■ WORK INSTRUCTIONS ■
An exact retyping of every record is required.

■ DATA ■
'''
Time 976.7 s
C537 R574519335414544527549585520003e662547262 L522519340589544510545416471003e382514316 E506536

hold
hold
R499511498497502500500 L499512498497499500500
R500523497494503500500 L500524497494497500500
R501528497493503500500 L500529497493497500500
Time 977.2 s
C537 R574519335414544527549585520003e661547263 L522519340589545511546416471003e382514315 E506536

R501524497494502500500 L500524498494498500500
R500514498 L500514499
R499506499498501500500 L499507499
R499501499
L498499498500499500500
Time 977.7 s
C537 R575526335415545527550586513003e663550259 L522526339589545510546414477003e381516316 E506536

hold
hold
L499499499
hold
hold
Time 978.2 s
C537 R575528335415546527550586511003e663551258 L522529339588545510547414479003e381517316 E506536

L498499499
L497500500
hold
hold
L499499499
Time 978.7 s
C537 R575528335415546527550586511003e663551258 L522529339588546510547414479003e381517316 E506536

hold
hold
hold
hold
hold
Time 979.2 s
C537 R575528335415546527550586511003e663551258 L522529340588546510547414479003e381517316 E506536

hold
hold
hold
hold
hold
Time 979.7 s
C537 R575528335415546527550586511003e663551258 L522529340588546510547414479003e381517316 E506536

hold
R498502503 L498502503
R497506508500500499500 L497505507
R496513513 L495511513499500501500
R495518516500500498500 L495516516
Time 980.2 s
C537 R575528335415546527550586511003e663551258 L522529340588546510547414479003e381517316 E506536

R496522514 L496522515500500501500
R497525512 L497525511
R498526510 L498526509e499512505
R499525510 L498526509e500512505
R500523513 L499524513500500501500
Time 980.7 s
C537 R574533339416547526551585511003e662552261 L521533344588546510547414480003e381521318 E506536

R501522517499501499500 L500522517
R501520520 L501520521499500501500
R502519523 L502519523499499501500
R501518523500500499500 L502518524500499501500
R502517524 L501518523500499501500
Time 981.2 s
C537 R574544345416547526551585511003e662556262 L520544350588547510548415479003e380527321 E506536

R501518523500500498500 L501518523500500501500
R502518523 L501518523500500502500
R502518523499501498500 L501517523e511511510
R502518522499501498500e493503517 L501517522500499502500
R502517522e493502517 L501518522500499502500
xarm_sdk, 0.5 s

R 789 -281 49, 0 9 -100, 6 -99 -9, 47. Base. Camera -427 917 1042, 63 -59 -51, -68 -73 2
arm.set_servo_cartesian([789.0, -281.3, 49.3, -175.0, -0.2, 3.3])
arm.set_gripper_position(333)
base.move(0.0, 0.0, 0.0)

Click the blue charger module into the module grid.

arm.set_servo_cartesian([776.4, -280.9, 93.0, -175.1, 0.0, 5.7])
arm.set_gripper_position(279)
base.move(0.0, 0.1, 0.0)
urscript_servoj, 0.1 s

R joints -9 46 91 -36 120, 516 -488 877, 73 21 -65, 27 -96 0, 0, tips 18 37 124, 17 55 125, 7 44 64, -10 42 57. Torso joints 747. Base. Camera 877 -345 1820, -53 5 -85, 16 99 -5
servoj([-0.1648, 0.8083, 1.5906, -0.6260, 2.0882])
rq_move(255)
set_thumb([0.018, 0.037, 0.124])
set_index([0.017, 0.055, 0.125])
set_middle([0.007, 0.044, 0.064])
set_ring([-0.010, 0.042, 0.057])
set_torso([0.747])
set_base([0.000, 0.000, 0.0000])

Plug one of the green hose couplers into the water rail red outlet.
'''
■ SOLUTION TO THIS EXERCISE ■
Time 976.7 s
C537 R574519335414544527549585520003e662547262 L522519340589544510545416471003e382514316 E506536

hold
hold
R499511498497502500500 L499512498497499500500
R500523497494503500500 L500524497494497500500
R501528497493503500500 L500529497493497500500
Time 977.2 s
C537 R574519335414544527549585520003e661547263 L522519340589545511546416471003e382514315 E506536

R501524497494502500500 L500524498494498500500
R500514498 L500514499
R499506499498501500500 L499507499
R499501499
L498499498500499500500
Time 977.7 s
C537 R575526335415545527550586513003e663550259 L522526339589545510546414477003e381516316 E506536

hold
hold
L499499499
hold
hold
Time 978.2 s
C537 R575528335415546527550586511003e663551258 L522529339588545510547414479003e381517316 E506536

L498499499
L497500500
hold
hold
L499499499
Time 978.7 s
C537 R575528335415546527550586511003e663551258 L522529339588546510547414479003e381517316 E506536

hold
hold
hold
hold
hold
Time 979.2 s
C537 R575528335415546527550586511003e663551258 L522529340588546510547414479003e381517316 E506536

hold
hold
hold
hold
hold
Time 979.7 s
C537 R575528335415546527550586511003e663551258 L522529340588546510547414479003e381517316 E506536

hold
R498502503 L498502503
R497506508500500499500 L497505507
R496513513 L495511513499500501500
R495518516500500498500 L495516516
Time 980.2 s
C537 R575528335415546527550586511003e663551258 L522529340588546510547414479003e381517316 E506536

R496522514 L496522515500500501500
R497525512 L497525511
R498526510 L498526509e499512505
R499525510 L498526509e500512505
R500523513 L499524513500500501500
Time 980.7 s
C537 R574533339416547526551585511003e662552261 L521533344588546510547414480003e381521318 E506536

R501522517499501499500 L500522517
R501520520 L501520521499500501500
R502519523 L502519523499499501500
R501518523500500499500 L502518524500499501500
R502517524 L501518523500499501500
Time 981.2 s
C537 R574544345416547526551585511003e662556262 L520544350588547510548415479003e380527321 E506536

R501518523500500498500 L501518523500500501500
R502518523 L501518523500500502500
R502518523499501498500 L501517523e511511510
R502518522499501498500e493503517 L501517522500499502500
R502517522e493502517 L501518522500499502500
xarm_sdk, 0.5 s

R 789 -281 49, 0 9 -100, 6 -99 -9, 47. Base. Camera -427 917 1042, 63 -59 -51, -68 -73 2
arm.set_servo_cartesian([789.0, -281.3, 49.3, -175.0, -0.2, 3.3])
arm.set_gripper_position(333)
base.move(0.0, 0.0, 0.0)

Click the blue charger module into the module grid.

arm.set_servo_cartesian([776.4, -280.9, 93.0, -175.1, 0.0, 5.7])
arm.set_gripper_position(279)
base.move(0.0, 0.1, 0.0)
urscript_servoj, 0.1 s

R joints -9 46 91 -36 120, 516 -488 877, 73 21 -65, 27 -96 0, 0, tips 18 37 124, 17 55 125, 7 44 64, -10 42 57. Torso joints 747. Base. Camera 877 -345 1820, -53 5 -85, 16 99 -5
servoj([-0.1648, 0.8083, 1.5906, -0.6260, 2.0882])
rq_move(255)
set_thumb([0.018, 0.037, 0.124])
set_index([0.017, 0.055, 0.125])
set_middle([0.007, 0.044, 0.064])
set_ring([-0.010, 0.042, 0.057])
set_torso([0.747])
set_base([0.000, 0.000, 0.0000])

Plug one of the green hose couplers into the water rail red outlet.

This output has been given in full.